Let $ V$ be a finite dimensional vector space (over some field) with dimension $ n$. Let $ PG(V)$ be its lattice of subspaces, also known as the projective geometry of $ V$. It is well-known that we can associate each element $ a\in PG(V)$ a unique integer $ \dim(a)$, namely, the dimension of the $ a$ as a subspace of $ V$. $ \dim$ can be seen as a function from $ PG(V)$ to $ \mathbb{Z}$. One property of $ \dim$ is that for every $ i$ between 0 and $ n$, there is an $ a\in PG(V)$ such that $ \dim(a)=i$. If we normalize $ \dim$ by dividing its values by $ n$, then we get a function $ d: PG(V)\to [0,1]$. As $ n$ (the dimension of $ V$) increases, the range of $ d$ begins to “fill up” $ [0,1]$. Of course, we know this is impossible as long as $ V$ is finite dimensional.

Question: is there a “geometry” on which a “dimension function” is defined so that it is onto the closed unit interval $ [0,1]$?

The answer is yes, and the geometry is the so-called “continuous geometry”. However, like projective geometries, it is really just a lattice (with some special conditions). A continuous geometry $ L$ is a generalization of a projective geometry so that a “continuous” dimension function $ d$ can be defined on $ L$ such that for every real number $ r\in [0,1]$ there is an $ a\in L$ such that $ d(a)=r$. Furthermore, $ d$ takes infinite independent joins to infinite sums:

$\displaystyle d(\bigvee_{i=1}^{\infty} a_i)=\sum_{i=1}^{\infty} d(a_i)$ whenever $\displaystyle a_{j+1}\wedge (\bigvee_{i=1}^{j} a_i)=0$ for $\displaystyle j\ge 1.$

Definition. A continuous geometry is a lattice $ L$ that is complemented, modular, meet continuous, and join continuous.

From a continuous geometry $ L$, it can be shown that the perspective relation $ \thicksim$ on elements of $ L$ is a transitive relation (Von Neumann). Since $ \thicksim$ is also reflexive and symmetric, it is an equivalence relation. In a projective geometry, perspective elements are exactly subspaces having the same dimension. From this equivalence relation, one can proceed to define a “dimension” function from $ L$ into $ [0,1]$.

Continuous geometry was introduced by Von Neumann in the 1930's when he was working on the theory of operator algebras in Hilbert spaces. Write $ PG(n-1)$ the projective geometry of dimension $ n-1$ over $ D$ (lattice of left (right) subspaces of left (right) $ n$-dimensional vector space over $ D$).

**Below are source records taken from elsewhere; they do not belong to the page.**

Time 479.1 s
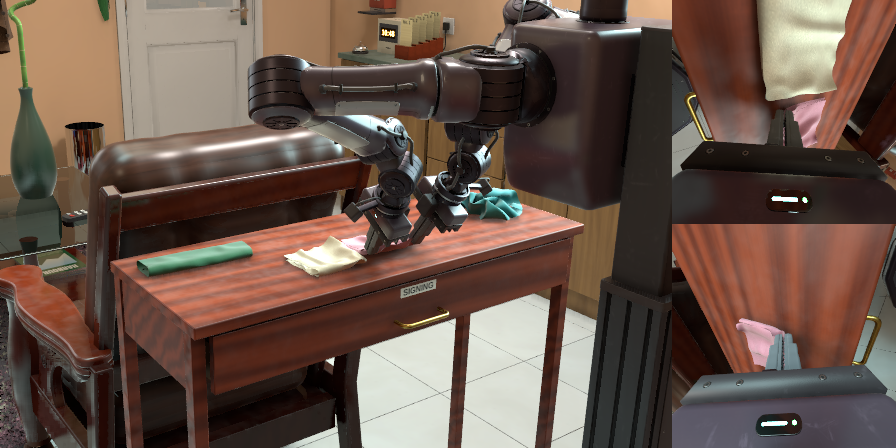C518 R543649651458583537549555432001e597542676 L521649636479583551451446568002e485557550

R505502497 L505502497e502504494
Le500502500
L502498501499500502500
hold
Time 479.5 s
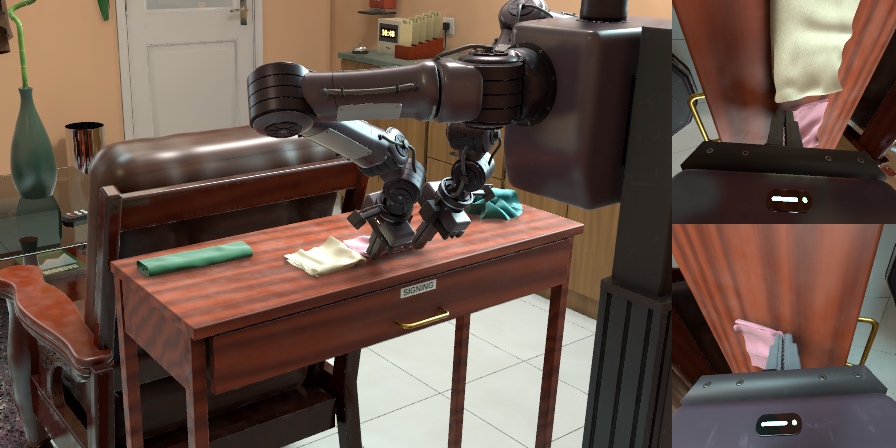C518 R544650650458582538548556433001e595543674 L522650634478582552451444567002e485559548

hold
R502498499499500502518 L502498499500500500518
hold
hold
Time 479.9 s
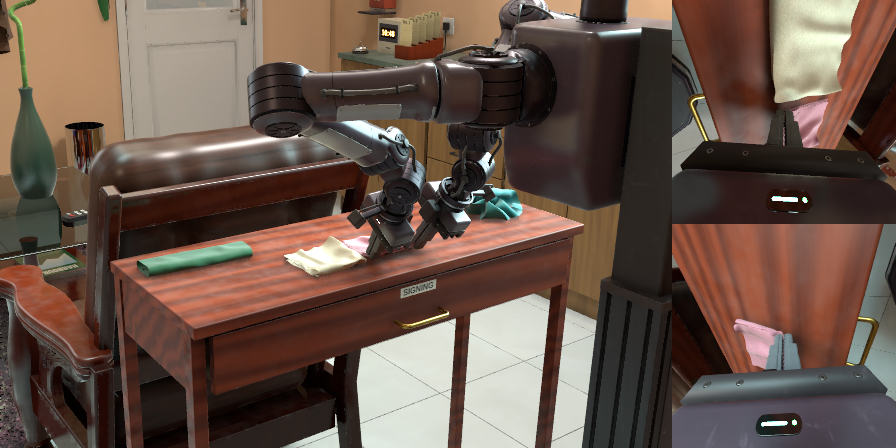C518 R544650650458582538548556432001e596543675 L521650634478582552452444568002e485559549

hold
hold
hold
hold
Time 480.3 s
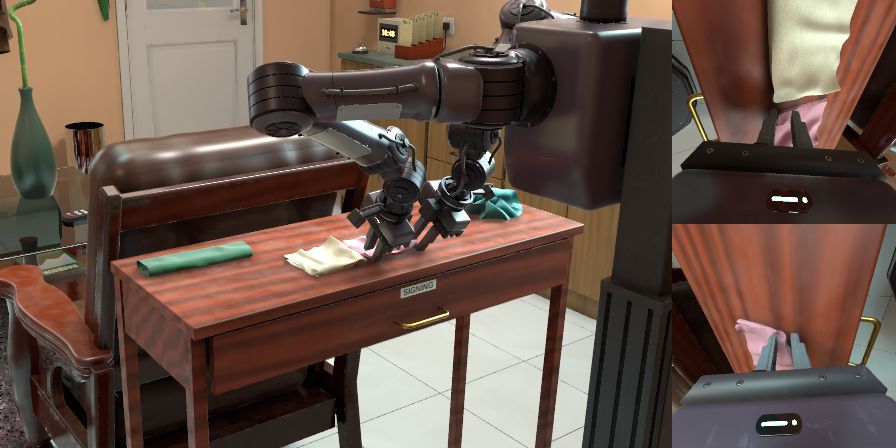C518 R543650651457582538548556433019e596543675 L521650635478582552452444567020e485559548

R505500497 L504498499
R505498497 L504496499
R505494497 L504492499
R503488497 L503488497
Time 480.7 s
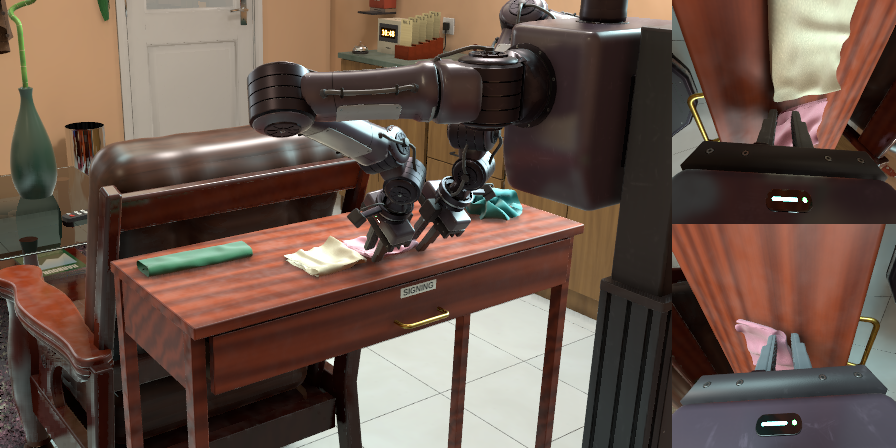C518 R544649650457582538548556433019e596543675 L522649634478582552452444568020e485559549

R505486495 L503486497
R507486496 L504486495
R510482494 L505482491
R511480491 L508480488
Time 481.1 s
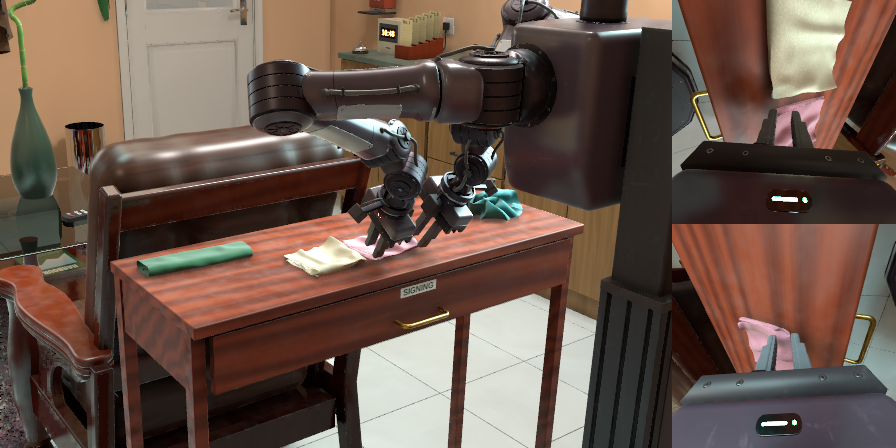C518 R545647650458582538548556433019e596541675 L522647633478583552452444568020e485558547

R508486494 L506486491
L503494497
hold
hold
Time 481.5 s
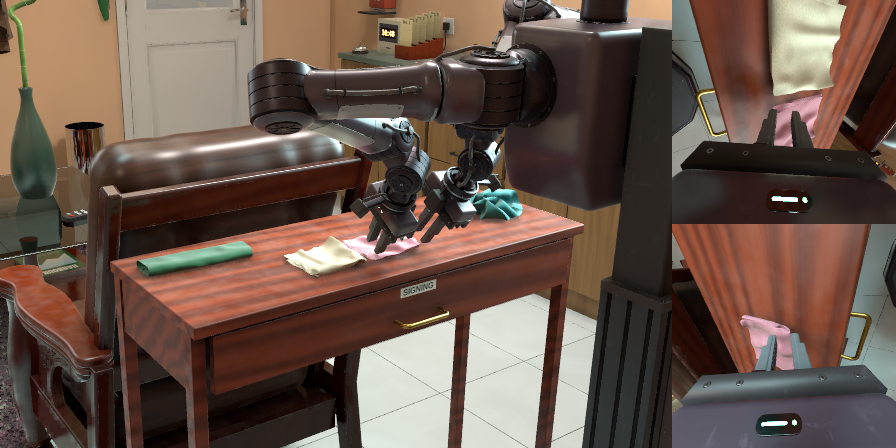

Von Neumann found that $ PG(n-1)$ can be embedded into $ PG(2n-1)$ in such a way that not only the lattice operations are preserved, but the values of the “normalized dimension function” $ d$ described above are also preserved. In other words, if $ \phi:PG(n-1)\to PG(2n-1)$ is the embedding, and $ d_{n}$ is the dimension function on $ PG(n-1)$ and $ d_{2n}$ is the dimension function on $ PG(2n-1)$, then $ d_{n}(a)=d_{2n}(\phi(a))$. As a result, we get a chain of embeddings

$\displaystyle PG(1)\hookrightarrow PG(3)\hookrightarrow \cdots \hookrightarrow PG(2^n-1) \hookrightarrow \cdots.$
Taking the union of these lattices, we get a lattice $ PG(\infty)$, which is complemented and modular, which has a “normalized dimension function” $ d$ into $ [0,1]$ whose values take the form $ p/2^m$ ($ p,m$ positive integers). This $ d$ is also a valuation on $ PG(\infty)$, turning it into a metric lattice, which in turn can be completed to a lattice $ CG(D)$. This $ CG(D)$ is the first example of a continuous geometry having a “continuous” dimension function.

Remarks.

Bibliography

1
J. von Neumann, Continuous Geometry, Princeton, (1960).
2
G. Birkhoff Lattice Theory, 3rd Edition, AMS Volume XXV, (1967).
3
G. Grätzer, General Lattice Theory, 2nd Edition, Birkhäuser (1998).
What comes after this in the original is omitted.